Normally this real time thread needs the ablity to send messages to pending threads, and may reduce the overhead by only reducing the message rate, perhaps that 500hz thread is a racing game physics engine that only sends an graphics update message once every 5 events, reducing the graphics engine rate to 100hz.
In a corporate environment, generally you hire someone or a team with the appropriate knowledge as part of the team or at least as an assistant to the team. At this level, there's no point in wasting time to rediscover solutions to problems solved long ago by others outside the currrent team.
For an individual or small group, forums are probably the best place to get solutions and suggestions for deaing with to the type of issues that programmers run into. http://www.physicsforums.com is a good source for math, physics, and programming related issues.
I've witnessed the harm that can come from poor design. In one case, the team leader was opposed to a proper OS, and forced the evolving team (lots of turnover in this group), to use a round robin "scheduler", where thread switching only occured when each thread called an OS function to go to sleep and let the next thread run, until the OS cycled back to the first thread. Instead of messaging, the threads polled each other's gobal state variables to determine what to do next. It ends up as a long series of conditional statements, do I have an I/O pending? ... If yes, is that pending I/O now complete, if yes, handle the I/O completion ... if not, do I have an outstanding I/O request, if yes, do I have a buffer needed for that I/O request, if not, do nothing, if yes, then start an I/O request and set all the needed state flags, ... finally call the OS to switch to the next thread.

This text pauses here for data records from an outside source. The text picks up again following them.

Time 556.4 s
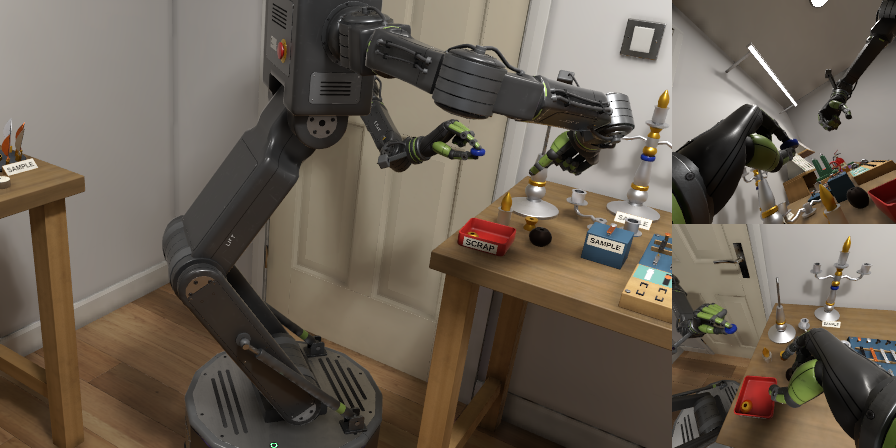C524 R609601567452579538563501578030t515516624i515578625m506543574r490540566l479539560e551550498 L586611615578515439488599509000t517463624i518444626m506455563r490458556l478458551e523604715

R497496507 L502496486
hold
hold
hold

The thing was a nightmare to support. Even a minor change in one thread could impact the entire drive. One issue is that events occur out of sync with round robin scheduling, so performance is always compromised.
The other projects at this company used a proper OS, with prioritization of threads, combined with event and message interfacing. The team would define the threads and messages in a design document, then each thread would be implemented by own or two team members. The messages could be logged, which simplified debugging system level issues. Since the threads were isolated, it was very easy to track down and solve problems. For new projects involving a new CPU, the company would hire an expert to write the OS or they would buy an off the shelf OS for that particular CPU. One of my jobs was to implement an inter threading message interface layer so that the calls the threads made to send and receive messages would be independent of the actual OS being used.

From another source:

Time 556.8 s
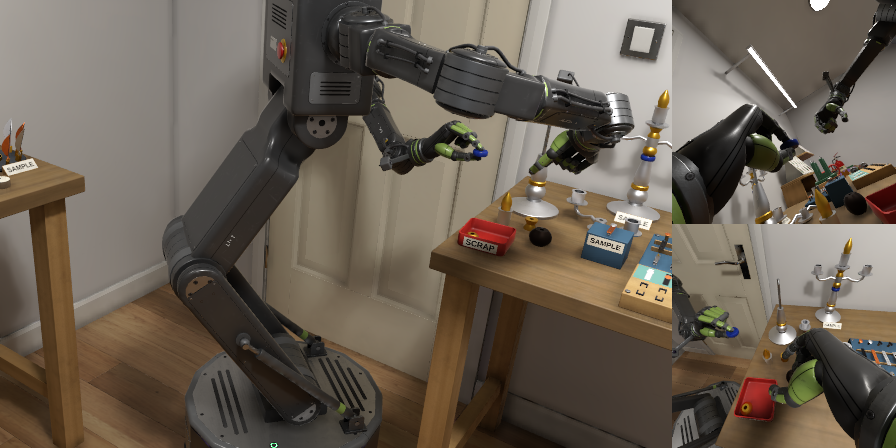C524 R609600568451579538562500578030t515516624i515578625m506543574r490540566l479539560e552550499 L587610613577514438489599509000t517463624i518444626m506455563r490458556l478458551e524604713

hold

I know this a bit off topic, but it's interesting to me, and might as well chat about something while waiting for the next release of LFS.

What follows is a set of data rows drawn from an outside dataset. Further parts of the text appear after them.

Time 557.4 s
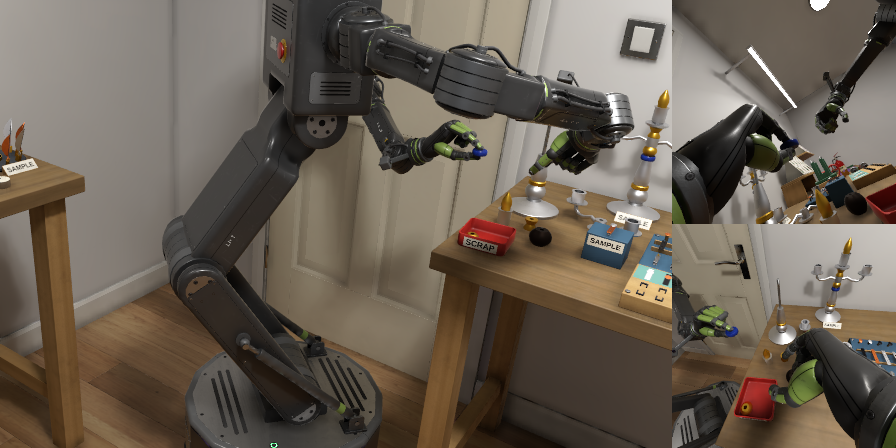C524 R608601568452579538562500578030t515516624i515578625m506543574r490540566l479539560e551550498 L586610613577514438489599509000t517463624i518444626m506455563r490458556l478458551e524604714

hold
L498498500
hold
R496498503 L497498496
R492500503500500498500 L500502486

Regarding the poll, I'd obviously be in favor of multi-threading. I find it hard to believe that there isn't some form of multi-threading in LFS, so is the original poster sure that LFS doesn't implement multi-threading?
Actually this double buffering approach did interest me. I'd not yet considered using an approach like that in this context before (hense, knowing the commands != technique). It is currently being digested cerebrally.
Here we have a massive different of approach, although I appreciate in a sim like LFS having a fixed rate is something of a necessity - and if I look hard enough I know i've timer based elements in places - but on the whole I preffer to use a delta wherever possible.
For anyone actually reading who isn't familiar with the jargon being used i'll quickly explain what a delta is: It's a unit of time.
Imagine a piece of code that operates 100 times a second and simply add 1 to a counter, at the end of a second it will reach 100. Well computers all run at different speeds, so we can achieve the same result by executing the code once and adding 100. This is the basic premise of delta timing.
X =+ (1 * delta);
There are some drawbacks to the delta method, particularly relating to divisions and multiplications, in these cases I use a timer for a fixed rate.
myTimer =+ delta;
if (myTimer > 100){ myTimer =- 100; X = X*2; }
This approach meens that the majority of my code need to run less frequently, providing massive optimisations in the area of physics and also totally negates slowdowns.
Ontop of this I code in bouyancy to the delta value so that small system spikes from background tasks are smoothed out. The final result is a program where code is executed only when it absolutely has to be executed and background operations are accounted for.
Now it can be argued that a delta adds overhead because instead of adding 1 to X I am adding 1*delta. However, computers internal clocks all run at a slightly different speed - and as my work is almost exclusively online these days - I need to do a multiplication anyway to keep things in sync. So I factor this into the delta aswell, so there is zero overhead for taking this approach.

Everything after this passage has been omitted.